Politics

Veer Savarkar's sunrise moment

Palash Krishna MehrotraNovember 2, 2019 | 12:36 IST

When I mentioned to a liberal friend that I was thinking of writing a column on Vinayak Damodar Savarkar, he categorically said: "Don't write that article." I found this problematic.

Another friend went ahead and wrote not a piece but a tome on Savarkar. He then went and got the book and himself photographed with the PM. This too, I found problematic. It's one thing to write a biography on a subject, another to become a sarkari Savarkar hagiographer. 

Polarising figure

The intolerance of liberals towards Savarkar stems from a single bloody event — the assassination of Mahatma Gandhi by Nathuram Godse and Savarkar's role in it. This prevents them from seeing Savarkar as a fascinating historical figure in his own right.

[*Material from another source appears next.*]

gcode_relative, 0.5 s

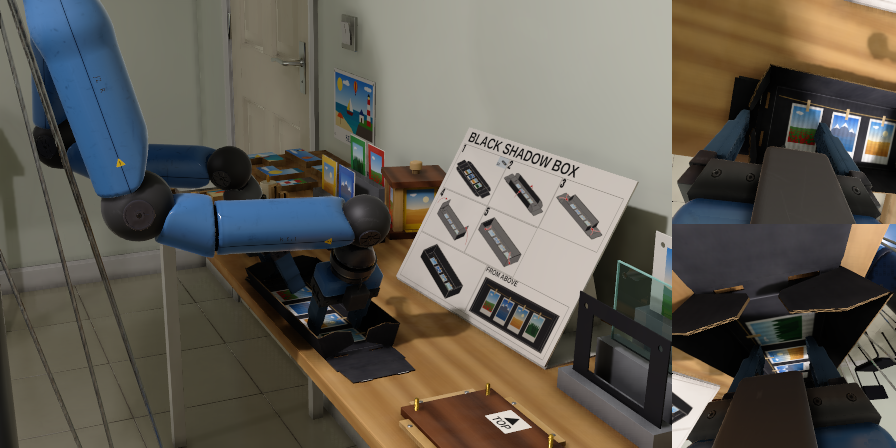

The BJP's quest for fantasy fulfilment means that it ignores chunks of Savarkar's writings that sit at odds with its professed beliefs. While Savarkar's book, Hindutva, gave them a coinage and nomenclature, it's also true that they choose to conveniently ignore aspects of his radical thought (the ones I admire) that run counter to their current cut-and-paste ideological thrust. This selective appropriation is further in evidence in the lionisation of Sardar Patel, the 'iron man'.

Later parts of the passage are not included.